Federal Liberal leader Angus Taylor says his party has some hard lessons to learn from the result. (Bianca De Marchi/AAP PHOTOS)Deputy Liberal leader Jane Hume conceded trust with voters had been broken due to the coalition splitting twice and said it would take time to rebuild.
But Ms Ley said it would be wrong to attribute the result to the coalition ruptures and urged the Liberal leadership to accept the loss with humility as voters “never get it wrong”.
She parroted Mr Taylor’s catchcry of “change or die”, which he deployed after February’s leadership spill.
“Three months later, the result in Farrer demonstrates that statement to be far truer today than it ever was then,” Ms Ley said.
Labor chose not to contest the by-election.
The by-election was independent candidate Michelle Milthorpe’s second attempt to secure the seat. (Bianca De Marchi/AAP PHOTOS)Treasurer Jim Chalmers described the result as a “bloodbath” and said it showed the coalition would have to join One Nation to compete.
“There’s no future coalition government, I think, without One Nation in it,” he told ABC News on Sunday.
Farrer comprises more than 126,560 square kilometres and fills out the southwest corner of NSW.
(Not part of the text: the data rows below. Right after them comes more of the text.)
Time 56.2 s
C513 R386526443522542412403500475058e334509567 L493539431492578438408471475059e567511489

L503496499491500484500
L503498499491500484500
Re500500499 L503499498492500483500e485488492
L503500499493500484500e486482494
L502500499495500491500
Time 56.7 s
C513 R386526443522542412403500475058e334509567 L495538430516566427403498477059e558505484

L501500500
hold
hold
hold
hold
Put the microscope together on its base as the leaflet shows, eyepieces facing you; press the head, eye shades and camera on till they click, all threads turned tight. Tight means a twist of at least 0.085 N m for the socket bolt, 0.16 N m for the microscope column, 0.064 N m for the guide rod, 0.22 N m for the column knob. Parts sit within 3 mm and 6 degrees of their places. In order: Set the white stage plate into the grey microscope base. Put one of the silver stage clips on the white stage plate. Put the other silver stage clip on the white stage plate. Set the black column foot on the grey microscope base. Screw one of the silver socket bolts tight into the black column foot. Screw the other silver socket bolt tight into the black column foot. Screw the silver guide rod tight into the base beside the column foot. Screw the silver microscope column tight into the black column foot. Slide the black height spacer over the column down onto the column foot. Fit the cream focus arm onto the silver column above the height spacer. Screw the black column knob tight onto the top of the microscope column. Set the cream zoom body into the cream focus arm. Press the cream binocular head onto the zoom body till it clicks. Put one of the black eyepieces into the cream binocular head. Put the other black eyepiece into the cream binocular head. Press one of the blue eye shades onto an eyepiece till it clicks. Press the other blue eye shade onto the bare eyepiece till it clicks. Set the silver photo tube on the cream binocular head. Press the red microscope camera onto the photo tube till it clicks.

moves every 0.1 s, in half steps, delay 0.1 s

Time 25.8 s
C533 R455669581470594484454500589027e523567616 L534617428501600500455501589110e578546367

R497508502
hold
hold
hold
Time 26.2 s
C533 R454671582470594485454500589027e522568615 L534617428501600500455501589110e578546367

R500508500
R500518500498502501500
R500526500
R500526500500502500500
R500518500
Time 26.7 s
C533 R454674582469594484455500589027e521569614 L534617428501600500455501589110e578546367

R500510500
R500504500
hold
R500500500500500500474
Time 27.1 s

Its largest population centre is Albury, which sits on the NSW-Victoria border.
The race, which became a two-way competition between a minor party and an independent, signals a broader shift in voting away from the major parties.
The race in Farrer was between One Nation’s David Farley and independent Michelle Milthorpe. (Bianca De Marchi/AAP PHOTOS)In the 1960s, more than 70 per cent of Australians would vote for the same party in each election.
By 2025, that number fell to just one in three, according to the Australian Election Study.
“The Australian electorate has become increasingly volatile,” the study’s chief investigator, Griffith University senior lecturer Sarah Cameron, told AAP.
“Most people aren’t feeling close to the major political parties and they’re increasingly willing to switch votes from election to election.”